Birch Compass
January 2026 — Oklahoma Nature Journal
What to look for this month near you, with room to record what you find.
This month in nature
Birds to watch
- Mourning Dove Zenaida macroura
- Northern Cardinal Cardinalis cardinalis
- Northern Mockingbird Mimus polyglottos
- American Crow Corvus brachyrhynchos
- Northern Bobwhite Colinus virginianus
- Red-bellied Woodpecker Melanerpes carolinus
In bloom
- Native witch-hazel may open thin yellow petal-ribbons in sheltered eastern Oklahoma hollows, the lone winter bloomer.
In the garden
- A planning and pruning month; order seed early and prune dormant fruit trees and grapes on the rare calm, mild day.
- Start onion and leek seeds indoors under lights now, the slowest transplants to get a head start on the Oklahoma spring.

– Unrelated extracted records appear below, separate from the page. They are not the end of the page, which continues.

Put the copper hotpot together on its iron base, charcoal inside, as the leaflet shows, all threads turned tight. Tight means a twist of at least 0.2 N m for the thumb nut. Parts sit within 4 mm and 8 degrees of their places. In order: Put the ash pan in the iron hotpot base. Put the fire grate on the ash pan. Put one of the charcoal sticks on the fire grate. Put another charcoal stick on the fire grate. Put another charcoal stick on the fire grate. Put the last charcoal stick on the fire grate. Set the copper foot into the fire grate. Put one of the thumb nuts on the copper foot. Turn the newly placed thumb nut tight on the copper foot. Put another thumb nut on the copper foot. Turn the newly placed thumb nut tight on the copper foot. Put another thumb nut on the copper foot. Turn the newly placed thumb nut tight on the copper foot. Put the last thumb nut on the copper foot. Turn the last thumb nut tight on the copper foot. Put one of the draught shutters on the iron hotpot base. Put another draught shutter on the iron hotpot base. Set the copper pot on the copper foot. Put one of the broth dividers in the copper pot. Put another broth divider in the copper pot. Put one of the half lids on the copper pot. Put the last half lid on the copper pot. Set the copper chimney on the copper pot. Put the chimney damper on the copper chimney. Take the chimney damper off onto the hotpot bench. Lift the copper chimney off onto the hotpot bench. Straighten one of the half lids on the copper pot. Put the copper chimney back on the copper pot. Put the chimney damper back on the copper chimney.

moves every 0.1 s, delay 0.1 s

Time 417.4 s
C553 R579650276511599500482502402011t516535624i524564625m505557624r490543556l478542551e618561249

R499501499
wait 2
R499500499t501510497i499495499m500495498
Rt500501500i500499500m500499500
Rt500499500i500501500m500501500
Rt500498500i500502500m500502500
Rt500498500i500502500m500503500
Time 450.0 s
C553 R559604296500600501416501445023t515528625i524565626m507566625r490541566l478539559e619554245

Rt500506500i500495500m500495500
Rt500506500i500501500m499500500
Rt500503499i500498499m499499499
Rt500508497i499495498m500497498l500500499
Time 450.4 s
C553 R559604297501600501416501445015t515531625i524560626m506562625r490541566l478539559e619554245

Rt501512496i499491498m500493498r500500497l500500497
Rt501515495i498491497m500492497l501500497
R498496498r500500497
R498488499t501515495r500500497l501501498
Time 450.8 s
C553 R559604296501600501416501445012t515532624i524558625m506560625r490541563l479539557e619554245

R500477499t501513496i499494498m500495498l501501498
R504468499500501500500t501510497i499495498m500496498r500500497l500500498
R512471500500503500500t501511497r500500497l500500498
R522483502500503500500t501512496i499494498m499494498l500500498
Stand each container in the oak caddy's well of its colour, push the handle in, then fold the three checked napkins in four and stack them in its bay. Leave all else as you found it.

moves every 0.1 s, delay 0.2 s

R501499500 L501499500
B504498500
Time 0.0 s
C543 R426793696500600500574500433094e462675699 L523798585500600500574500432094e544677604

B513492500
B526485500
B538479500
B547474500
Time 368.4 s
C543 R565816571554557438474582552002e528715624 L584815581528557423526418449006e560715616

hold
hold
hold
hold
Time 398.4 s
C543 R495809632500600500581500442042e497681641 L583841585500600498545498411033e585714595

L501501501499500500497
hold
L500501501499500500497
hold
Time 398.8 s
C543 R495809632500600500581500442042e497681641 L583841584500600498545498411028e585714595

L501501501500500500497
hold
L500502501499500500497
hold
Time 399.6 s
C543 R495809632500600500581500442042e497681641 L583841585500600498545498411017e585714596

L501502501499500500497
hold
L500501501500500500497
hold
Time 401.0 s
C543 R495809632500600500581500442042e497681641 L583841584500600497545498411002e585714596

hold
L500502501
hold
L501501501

- Plant bare-root fruit trees, blackberries, and roses while dormant, and tuck in onion sets late in the milder south.
Night sky
- The Quadrantid meteor shower peaks around January 3 in a short, sharp burst; look northeast after midnight from a dark western-Oklahoma sky.
- Orion stands high in the south after dark; trace his belt down to brilliant Sirius, the brightest star in the night sky.
- The Pleiades cluster and orange Aldebaran ride high overhead in the early evening above the dark Wichita Mountains.